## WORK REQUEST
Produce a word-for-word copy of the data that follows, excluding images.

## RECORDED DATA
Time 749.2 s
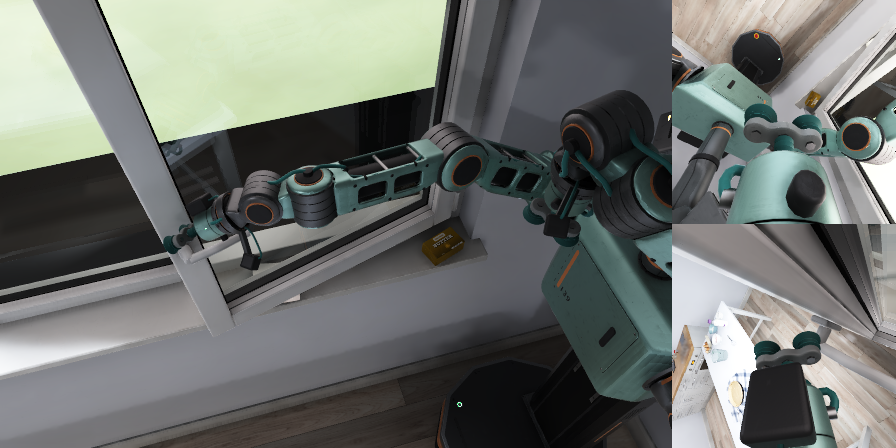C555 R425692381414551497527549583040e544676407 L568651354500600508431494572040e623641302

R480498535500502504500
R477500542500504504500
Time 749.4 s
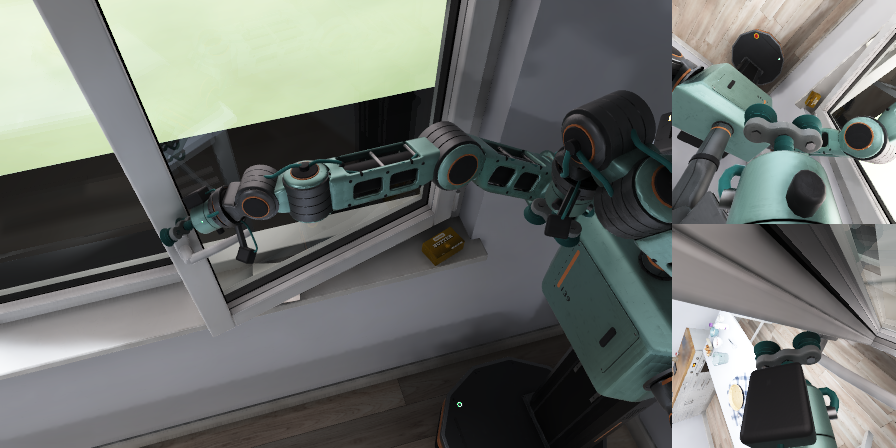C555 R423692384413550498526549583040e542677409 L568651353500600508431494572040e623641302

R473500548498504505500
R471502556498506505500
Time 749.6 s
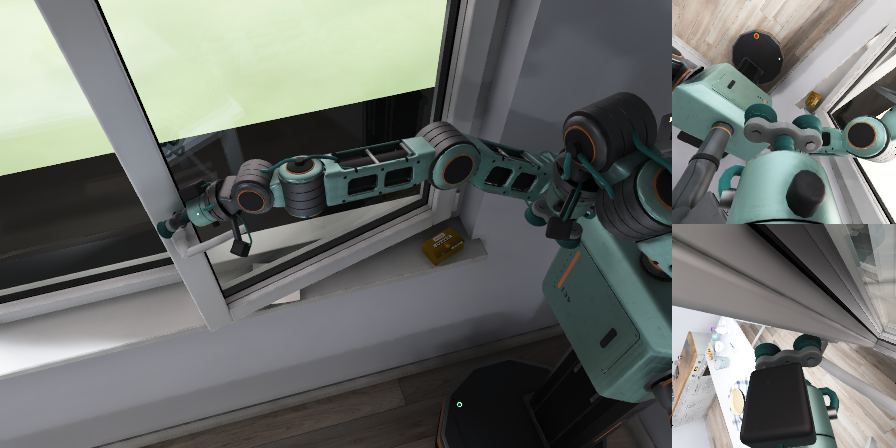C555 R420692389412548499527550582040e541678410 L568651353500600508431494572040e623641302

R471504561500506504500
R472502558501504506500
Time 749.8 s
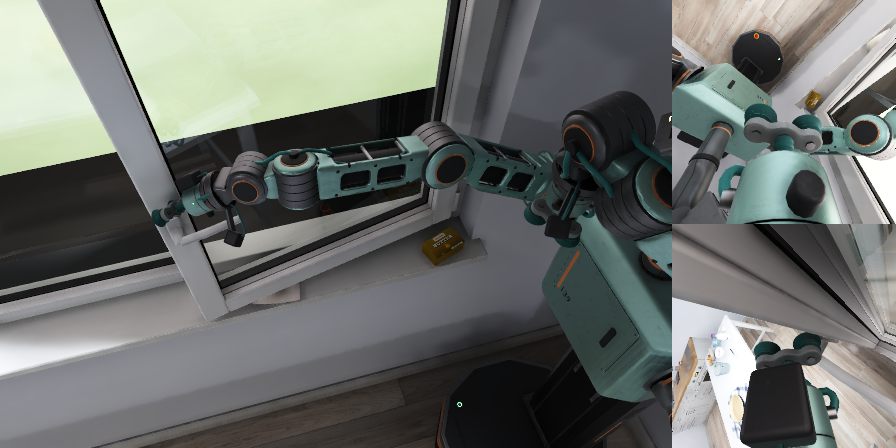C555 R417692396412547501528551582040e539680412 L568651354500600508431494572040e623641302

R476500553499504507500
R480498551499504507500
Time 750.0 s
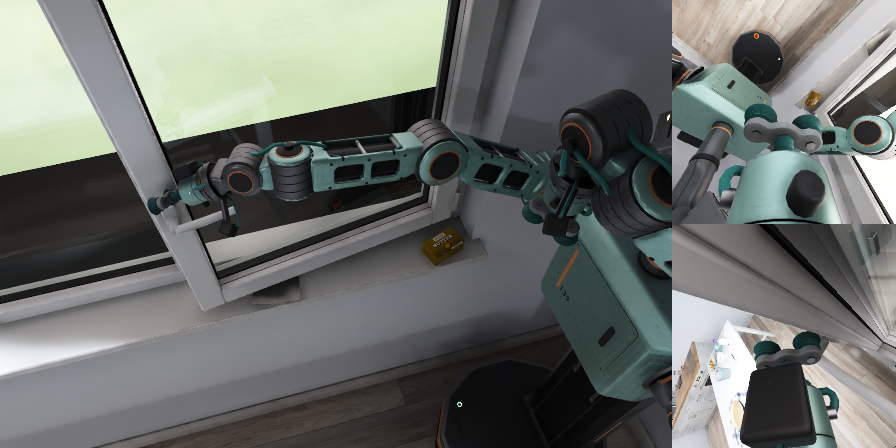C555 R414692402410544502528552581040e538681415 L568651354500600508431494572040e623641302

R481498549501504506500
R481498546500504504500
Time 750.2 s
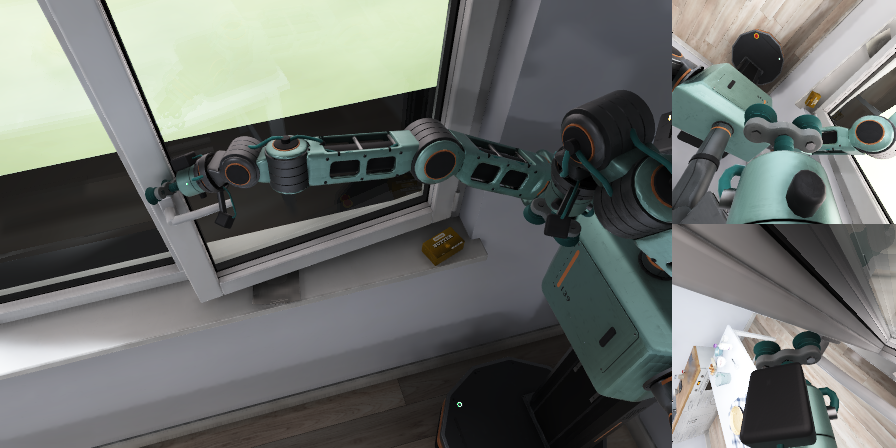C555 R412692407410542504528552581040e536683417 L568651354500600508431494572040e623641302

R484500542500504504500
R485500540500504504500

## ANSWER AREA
Time 749.2 s
C555 R425692381414551497527549583040e544676407 L568651354500600508431494572040e623641302

R480498535500502504500
R477500542500504504500
Time 749.4 s
C555 R423692384413550498526549583040e542677409 L568651353500600508431494572040e623641302

R473500548498504505500
R471502556498506505500
Time 749.6 s
C555 R420692389412548499527550582040e541678410 L568651353500600508431494572040e623641302

R471504561500506504500
R472502558501504506500
Time 749.8 s
C555 R417692396412547501528551582040e539680412 L568651354500600508431494572040e623641302

R476500553499504507500
R480498551499504507500
Time 750.0 s
C555 R414692402410544502528552581040e538681415 L568651354500600508431494572040e623641302

R481498549501504506500
R481498546500504504500
Time 750.2 s
C555 R412692407410542504528552581040e536683417 L568651354500600508431494572040e623641302

R484500542500504504500
R485500540500504504500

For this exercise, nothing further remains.